Department of Cardiology, Guangzhou Red Cross Hospital, Jinan University, Guangzhou, Guangdong, 510220, P.R. China.

Guangzhou Institute of Traumatic Surgery, Guangzhou Red Cross Hospital, Jinan University, Guangzhou, Guangdong, 510220, P.R. China.

出版信息

Exp Mol Med. 2022 Sep;54(9):1434-1449. doi: 10.1038/s12276-022-00839-4. Epub 2022 Sep 1.

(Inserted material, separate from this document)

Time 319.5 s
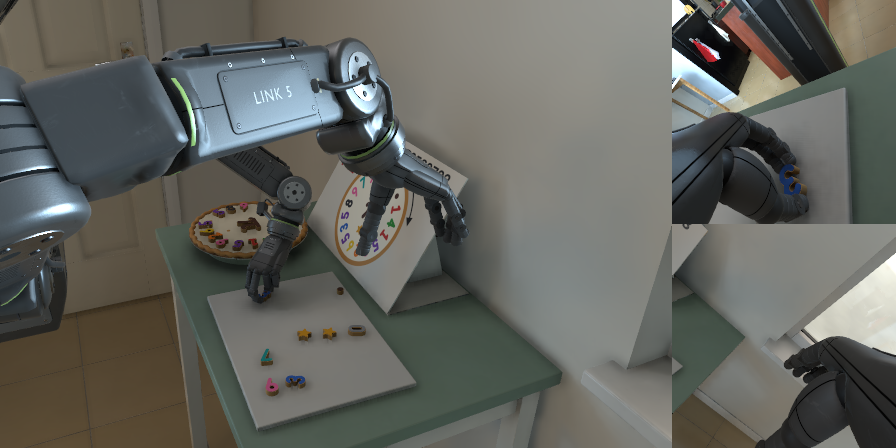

DOI:10.1038/s12276-022-00839-4
PMID:36050404
原文链接:https://pmc.ncbi.nlm.nih.gov/articles/PMC9535028/
Abstract

Stem cell therapy has been extensively studied to improve heart function following myocardial infarction; however, its therapeutic potency is limited by low rates of engraftment, survival, and differentiation. Here, we aimed to determine the roles of the β-catenin/Oct4 signaling axis in the regulation of long-term survival and angiogenesis of peripheral blood mesenchymal stem cells (PBMSCs). These cells were obtained from rat abdominal aortic blood. We showed that β-catenin promotes the self-renewal, antiapoptotic effects, and long-term survival of PBMSCs by activating the Oct4 pathway through upregulation of the expression of the antiapoptotic factors Bcl2 and survivin and the proangiogenic cytokine bFGF and suppression of the levels of the proapoptotic factors Bax and cleaved caspase-3. β-Catenin overexpression increased Oct4 expression. β-Catenin knockdown suppressed Oct4 expression in PBMSCs. However, β-catenin levels were not affected by Oct4 overexpression or knockdown. Chromatin immunoprecipitation assays proved that β-catenin directly regulates Oct4 transcription in PBMSCs. In vivo, PBMSCs overexpressing β-catenin showed high survival in infarcted hearts and resulted in better myocardial repair. Further functional analysis identified Oct4 as the direct upstream regulator of Ang1, bFGF, HGF, VEGF, Bcl2, and survivin, which cooperatively drive antiapoptosis and angiogenesis of engrafted PBMSCs. These findings revealed the regulation of β-catenin in PBMSCs by the Oct4-mediated antiapoptotic/proangiogenic signaling axis and provide a breakthrough point for improving the long-term survival and therapeutic effects of PBMSCs.

摘要

干细胞治疗已被广泛研究用于改善心肌梗死后的心脏功能;然而,其治疗效力受到植入、存活和分化率低的限制。在这里,我们旨在确定β-连环蛋白/Oct4 信号轴在调节外周血间充质干细胞 (PBMSCs) 的长期存活和血管生成中的作用。这些细胞是从大鼠腹主动脉血中获得的。我们表明,β-连环蛋白通过上调抗凋亡因子 Bcl2 和 survivin 的表达以及促血管生成细胞因子 bFGF 并抑制促凋亡因子 Bax 和 cleaved caspase-3 的水平,激活 Oct4 途径,促进 PBMSCs 的自我更新、抗凋亡作用和长期存活。β-连环蛋白过表达增加了 Oct4 的表达。β-连环蛋白敲低抑制了 PBMSCs 中的 Oct4 表达。然而,β-连环蛋白水平不受 Oct4 过表达或敲低的影响。染色质免疫沉淀分析证明了β-连环蛋白在 PBMSCs 中直接调节 Oct4 的转录。在体内,过表达β-连环蛋白的 PBMSCs 在梗死心脏中具有高存活率,并导致更好的心肌修复。进一步的功能分析确定 Oct4 是 Ang1、bFGF、HGF、VEGF、Bcl2 和 survivin 的直接上游调节剂,它们共同驱动植入的 PBMSCs 的抗凋亡和血管生成。这些发现揭示了β-连环蛋白在 PBMSCs 中的调节作用由 Oct4 介导的抗凋亡/促血管生成信号轴,并为提高 PBMSCs 的长期存活和治疗效果提供了一个突破点。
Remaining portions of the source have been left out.